The electric valve has a larger force than the ordinary valve. The speed of the electric valve can be adjusted, the structure is simple, and it is easy to maintain. Due to the buffering property of the gas during the operation, it is not easy to be damaged due to jamming, but it must have a gas source and its control. The system is also more complicated than electric valves. This type of valve should generally be installed horizontally in the pipeline.
Electric valves are usually composed of electric actuators and valves. The electric valve uses electric energy as power to drive the valve through the electric actuator to realize the valve switching action. In order to achieve the purpose of switching the pipeline medium. So, what are the details of the electric valve during installation?

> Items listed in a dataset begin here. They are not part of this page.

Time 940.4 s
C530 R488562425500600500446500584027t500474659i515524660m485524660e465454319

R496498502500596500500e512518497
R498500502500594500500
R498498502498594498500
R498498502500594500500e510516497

The electric valve device is an indispensable device for implementing valve control, automatic control and remote control. The movement process can be controlled by the size of stroke, torque or axial thrust. Since the operating characteristics and utilization of the electric valve device depend on the type of valve, the working specification of the device and the position of the valve on the pipeline or equipment, the correct selection of the electric valve device will prevent the occurrence of overload phenomenon (the working torque is higher than the control Torque is of utmost importance. In general, the correct selection of electric valve devices is based on the following:
Operating Torque Operating torque is the most important parameter for selecting the electric valve device. The output torque of the electric device should be 1.2 to 1.5 times the maximum torque of the valve.
There are two types of mainframes for operating the thrust electric valve device: one is to directly output the torque without configuring the thrust plate; the other is to configure the thrust plate, and the output torque is converted into the output thrust through the stem nut in the thrust plate.
Output shaft rotation number The number of rotations of the output shaft of the electric valve device is related to the nominal diameter of the valve, the pitch of the valve stem, and the number of threads. It is calculated according to M=H/ZS (M is the total rotation that the electric device should meet. Number, H is the valve opening height, S is the valve stem transmission thread pitch, and Z is the valve stem thread head number).
Stem Diameter For multi-rotary type stem valves, if the maximum valve stem diameter allowed by the electric device cannot pass through the stem of the valve with which it is fitted, it cannot be assembled into an electric valve. Therefore, the inner diameter of the hollow output shaft of the electric device must be larger than the outer diameter of the stem of the stem valve. For the rotary valve and the multi-rotary valve, although the stem diameter does not have to be taken into consideration, the diameter of the stem and the size of the key groove should be fully taken into consideration during the selection, so that the assembly can work normally.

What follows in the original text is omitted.